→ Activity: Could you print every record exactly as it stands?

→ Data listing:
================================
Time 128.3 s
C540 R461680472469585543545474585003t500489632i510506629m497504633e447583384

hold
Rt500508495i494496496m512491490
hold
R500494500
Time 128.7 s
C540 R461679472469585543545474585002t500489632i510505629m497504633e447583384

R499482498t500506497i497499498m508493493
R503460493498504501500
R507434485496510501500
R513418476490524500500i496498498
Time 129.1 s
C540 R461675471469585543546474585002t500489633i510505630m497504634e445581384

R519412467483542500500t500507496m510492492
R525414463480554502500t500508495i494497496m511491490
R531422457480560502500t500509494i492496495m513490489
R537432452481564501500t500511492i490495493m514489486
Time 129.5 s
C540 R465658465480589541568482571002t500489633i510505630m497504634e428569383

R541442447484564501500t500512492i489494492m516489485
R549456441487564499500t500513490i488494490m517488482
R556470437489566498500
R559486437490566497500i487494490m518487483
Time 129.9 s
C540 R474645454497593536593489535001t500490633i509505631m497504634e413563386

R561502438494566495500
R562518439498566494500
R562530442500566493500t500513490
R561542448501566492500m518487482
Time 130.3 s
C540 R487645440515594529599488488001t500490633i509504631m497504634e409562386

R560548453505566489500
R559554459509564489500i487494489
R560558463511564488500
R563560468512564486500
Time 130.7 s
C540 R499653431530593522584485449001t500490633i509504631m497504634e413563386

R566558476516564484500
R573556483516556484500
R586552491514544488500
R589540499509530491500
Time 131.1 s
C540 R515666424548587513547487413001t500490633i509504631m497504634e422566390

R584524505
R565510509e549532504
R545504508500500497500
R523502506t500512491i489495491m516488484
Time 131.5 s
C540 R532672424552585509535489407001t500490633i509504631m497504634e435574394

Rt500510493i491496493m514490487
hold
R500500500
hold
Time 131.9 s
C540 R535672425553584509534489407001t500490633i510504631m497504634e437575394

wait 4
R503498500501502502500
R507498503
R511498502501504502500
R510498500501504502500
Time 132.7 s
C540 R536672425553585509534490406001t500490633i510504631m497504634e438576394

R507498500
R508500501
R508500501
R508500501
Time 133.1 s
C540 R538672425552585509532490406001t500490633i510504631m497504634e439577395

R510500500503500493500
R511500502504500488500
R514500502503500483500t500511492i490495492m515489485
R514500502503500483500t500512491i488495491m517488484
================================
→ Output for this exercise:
Time 128.3 s
C540 R461680472469585543545474585003t500489632i510506629m497504633e447583384

hold
Rt500508495i494496496m512491490
hold
R500494500
Time 128.7 s
C540 R461679472469585543545474585002t500489632i510505629m497504633e447583384

R499482498t500506497i497499498m508493493
R503460493498504501500
R507434485496510501500
R513418476490524500500i496498498
Time 129.1 s
C540 R461675471469585543546474585002t500489633i510505630m497504634e445581384

R519412467483542500500t500507496m510492492
R525414463480554502500t500508495i494497496m511491490
R531422457480560502500t500509494i492496495m513490489
R537432452481564501500t500511492i490495493m514489486
Time 129.5 s
C540 R465658465480589541568482571002t500489633i510505630m497504634e428569383

R541442447484564501500t500512492i489494492m516489485
R549456441487564499500t500513490i488494490m517488482
R556470437489566498500
R559486437490566497500i487494490m518487483
Time 129.9 s
C540 R474645454497593536593489535001t500490633i509505631m497504634e413563386

R561502438494566495500
R562518439498566494500
R562530442500566493500t500513490
R561542448501566492500m518487482
Time 130.3 s
C540 R487645440515594529599488488001t500490633i509504631m497504634e409562386

R560548453505566489500
R559554459509564489500i487494489
R560558463511564488500
R563560468512564486500
Time 130.7 s
C540 R499653431530593522584485449001t500490633i509504631m497504634e413563386

R566558476516564484500
R573556483516556484500
R586552491514544488500
R589540499509530491500
Time 131.1 s
C540 R515666424548587513547487413001t500490633i509504631m497504634e422566390

R584524505
R565510509e549532504
R545504508500500497500
R523502506t500512491i489495491m516488484
Time 131.5 s
C540 R532672424552585509535489407001t500490633i509504631m497504634e435574394

Rt500510493i491496493m514490487
hold
R500500500
hold
Time 131.9 s
C540 R535672425553584509534489407001t500490633i510504631m497504634e437575394

wait 4
R503498500501502502500
R507498503
R511498502501504502500
R510498500501504502500
Time 132.7 s
C540 R536672425553585509534490406001t500490633i510504631m497504634e438576394

R507498500
R508500501
R508500501
R508500501
Time 133.1 s
C540 R538672425552585509532490406001t500490633i510504631m497504634e439577395

R510500500503500493500
R511500502504500488500
R514500502503500483500t500511492i490495492m515489485
R514500502503500483500t500512491i488495491m517488484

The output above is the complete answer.